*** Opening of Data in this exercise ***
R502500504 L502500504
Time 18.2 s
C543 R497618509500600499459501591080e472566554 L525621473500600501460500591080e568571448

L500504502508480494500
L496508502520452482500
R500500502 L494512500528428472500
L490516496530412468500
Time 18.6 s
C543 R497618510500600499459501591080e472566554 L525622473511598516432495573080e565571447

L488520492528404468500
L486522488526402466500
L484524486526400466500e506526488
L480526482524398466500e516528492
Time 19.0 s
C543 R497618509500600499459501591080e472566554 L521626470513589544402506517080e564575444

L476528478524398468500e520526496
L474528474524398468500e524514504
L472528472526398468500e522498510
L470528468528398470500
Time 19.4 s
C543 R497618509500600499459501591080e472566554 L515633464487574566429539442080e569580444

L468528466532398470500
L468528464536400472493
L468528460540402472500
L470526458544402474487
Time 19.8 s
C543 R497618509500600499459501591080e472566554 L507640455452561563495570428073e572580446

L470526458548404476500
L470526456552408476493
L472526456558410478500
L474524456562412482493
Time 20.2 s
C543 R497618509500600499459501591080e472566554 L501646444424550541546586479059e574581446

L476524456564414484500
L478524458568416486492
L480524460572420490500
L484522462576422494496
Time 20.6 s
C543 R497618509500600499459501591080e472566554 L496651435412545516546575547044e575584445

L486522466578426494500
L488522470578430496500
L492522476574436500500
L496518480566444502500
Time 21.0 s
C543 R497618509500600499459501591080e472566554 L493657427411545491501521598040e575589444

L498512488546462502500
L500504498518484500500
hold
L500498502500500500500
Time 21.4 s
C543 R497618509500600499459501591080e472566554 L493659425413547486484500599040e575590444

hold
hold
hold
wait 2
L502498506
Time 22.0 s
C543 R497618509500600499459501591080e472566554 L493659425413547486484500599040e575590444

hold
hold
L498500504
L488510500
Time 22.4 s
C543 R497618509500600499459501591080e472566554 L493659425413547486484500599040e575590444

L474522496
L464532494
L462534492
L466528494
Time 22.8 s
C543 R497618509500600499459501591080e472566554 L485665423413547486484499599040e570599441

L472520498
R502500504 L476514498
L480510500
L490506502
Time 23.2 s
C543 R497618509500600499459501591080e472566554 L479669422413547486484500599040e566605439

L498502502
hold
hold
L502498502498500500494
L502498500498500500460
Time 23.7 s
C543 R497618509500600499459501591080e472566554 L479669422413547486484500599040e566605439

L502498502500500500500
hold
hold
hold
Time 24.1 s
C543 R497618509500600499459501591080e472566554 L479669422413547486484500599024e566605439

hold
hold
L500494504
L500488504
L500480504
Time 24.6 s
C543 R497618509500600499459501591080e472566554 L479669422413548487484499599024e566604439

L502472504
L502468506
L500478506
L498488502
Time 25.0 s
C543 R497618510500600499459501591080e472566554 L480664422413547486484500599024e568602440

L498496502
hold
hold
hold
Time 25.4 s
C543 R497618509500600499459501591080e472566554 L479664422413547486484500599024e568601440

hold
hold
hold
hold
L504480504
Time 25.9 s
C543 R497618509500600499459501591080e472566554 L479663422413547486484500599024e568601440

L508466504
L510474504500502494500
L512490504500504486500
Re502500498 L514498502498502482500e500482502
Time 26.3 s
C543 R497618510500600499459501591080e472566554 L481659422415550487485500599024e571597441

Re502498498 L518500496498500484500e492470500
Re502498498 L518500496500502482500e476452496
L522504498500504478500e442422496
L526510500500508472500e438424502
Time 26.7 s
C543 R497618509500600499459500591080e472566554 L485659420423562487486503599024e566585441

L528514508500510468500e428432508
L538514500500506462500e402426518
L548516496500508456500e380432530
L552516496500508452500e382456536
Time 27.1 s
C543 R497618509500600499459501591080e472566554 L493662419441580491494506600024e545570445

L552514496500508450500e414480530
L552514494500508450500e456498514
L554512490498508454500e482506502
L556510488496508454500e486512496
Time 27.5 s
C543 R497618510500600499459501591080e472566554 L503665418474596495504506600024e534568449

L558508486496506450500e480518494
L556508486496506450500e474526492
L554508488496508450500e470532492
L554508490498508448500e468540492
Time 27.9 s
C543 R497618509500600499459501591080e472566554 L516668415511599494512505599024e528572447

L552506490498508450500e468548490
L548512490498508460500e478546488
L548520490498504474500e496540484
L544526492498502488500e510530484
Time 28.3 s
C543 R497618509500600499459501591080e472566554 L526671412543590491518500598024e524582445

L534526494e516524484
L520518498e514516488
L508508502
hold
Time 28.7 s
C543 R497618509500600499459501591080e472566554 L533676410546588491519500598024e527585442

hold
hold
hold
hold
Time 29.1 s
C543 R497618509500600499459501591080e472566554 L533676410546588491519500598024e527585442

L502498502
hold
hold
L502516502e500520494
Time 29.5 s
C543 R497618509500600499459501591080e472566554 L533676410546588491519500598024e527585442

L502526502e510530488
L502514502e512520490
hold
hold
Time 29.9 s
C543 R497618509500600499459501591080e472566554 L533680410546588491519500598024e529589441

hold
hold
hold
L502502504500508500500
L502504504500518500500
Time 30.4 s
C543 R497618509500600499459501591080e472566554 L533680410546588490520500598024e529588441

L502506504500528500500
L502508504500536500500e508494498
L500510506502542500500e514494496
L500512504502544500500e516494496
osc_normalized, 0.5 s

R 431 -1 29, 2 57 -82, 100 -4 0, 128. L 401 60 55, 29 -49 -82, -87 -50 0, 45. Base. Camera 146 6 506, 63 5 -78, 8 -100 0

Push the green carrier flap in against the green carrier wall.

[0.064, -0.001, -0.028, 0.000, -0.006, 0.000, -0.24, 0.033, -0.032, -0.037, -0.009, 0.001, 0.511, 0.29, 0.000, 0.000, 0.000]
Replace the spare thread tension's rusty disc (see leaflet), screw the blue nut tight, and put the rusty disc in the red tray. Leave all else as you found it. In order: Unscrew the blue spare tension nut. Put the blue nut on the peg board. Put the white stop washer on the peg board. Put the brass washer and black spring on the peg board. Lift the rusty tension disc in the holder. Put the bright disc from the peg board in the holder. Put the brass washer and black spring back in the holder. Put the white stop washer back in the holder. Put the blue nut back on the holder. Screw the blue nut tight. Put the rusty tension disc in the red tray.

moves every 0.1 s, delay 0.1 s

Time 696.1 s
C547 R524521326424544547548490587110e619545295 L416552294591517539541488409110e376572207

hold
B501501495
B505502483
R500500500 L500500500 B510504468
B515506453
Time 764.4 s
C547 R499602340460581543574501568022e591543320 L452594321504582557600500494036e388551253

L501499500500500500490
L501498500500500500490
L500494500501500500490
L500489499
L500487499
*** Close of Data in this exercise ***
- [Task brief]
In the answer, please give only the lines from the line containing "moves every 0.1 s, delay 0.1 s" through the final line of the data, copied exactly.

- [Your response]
moves every 0.1 s, delay 0.1 s

Time 696.1 s
C547 R524521326424544547548490587110e619545295 L416552294591517539541488409110e376572207

hold
B501501495
B505502483
R500500500 L500500500 B510504468
B515506453
Time 764.4 s
C547 R499602340460581543574501568022e591543320 L452594321504582557600500494036e388551253

L501499500500500500490
L501498500500500500490
L500494500501500500490
L500489499
L500487499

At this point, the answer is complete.